Distributed Programming is Tricky

The story of how a seemingly obvious assumption can cause a program’s behavior to spiral out of control.

Remember that distributed program I’m developing on my day job? Here’s the outline of the strategy I’m currently using to allocate work to each computer:

  1. The first server that becomes ready receives a task that represents the entire computation.
  2. Each task, when executed, is either a leaf (no further computation necessary) or is split into one or more subtasks after some amount of computation. These subtasks are immediately queued for local execution.
  3. Whenever a server runs out of tasks to execute, it first sends a message to the client containing the cumulative results of all the tasks it has executed. The client merges all these intermediate results into the final result.
  4. Whenever a server runs out of tasks to execute, it then sends a message to the client. The client polls the busy servers, trying to steal a task sitting on the work queue. If it gets a task, the client relays it to the server.
  5. The client observes that the computation is complete when all servers are idle, waiting for more work.

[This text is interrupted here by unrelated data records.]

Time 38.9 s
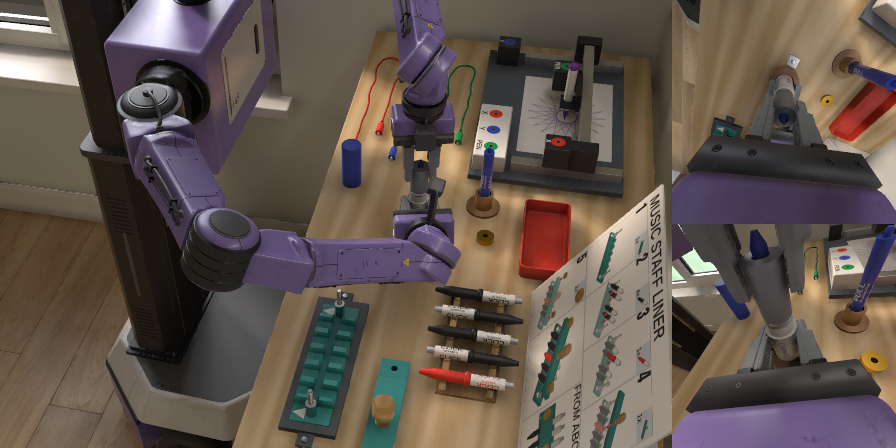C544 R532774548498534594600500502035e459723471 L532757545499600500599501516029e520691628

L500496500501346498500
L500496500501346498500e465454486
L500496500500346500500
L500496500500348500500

With this strategy alone, the client has no way of knowing if one of the servers crashes or becomes unresponsive for some reason. So, while all of this is going on, the client periodically pings each server. If it doesn’t get a response, it assumes the server failed and requeues the last task sent to it for execution by another server. This way, whenever a server dies, that piece of the problem won’t also be lost.

See the problem yet? OK, technically you can’t, since this is a simplified description of what’s going on, although it is the meat of the problem. Now watch how this strategy snowballs out of control when things go wrong.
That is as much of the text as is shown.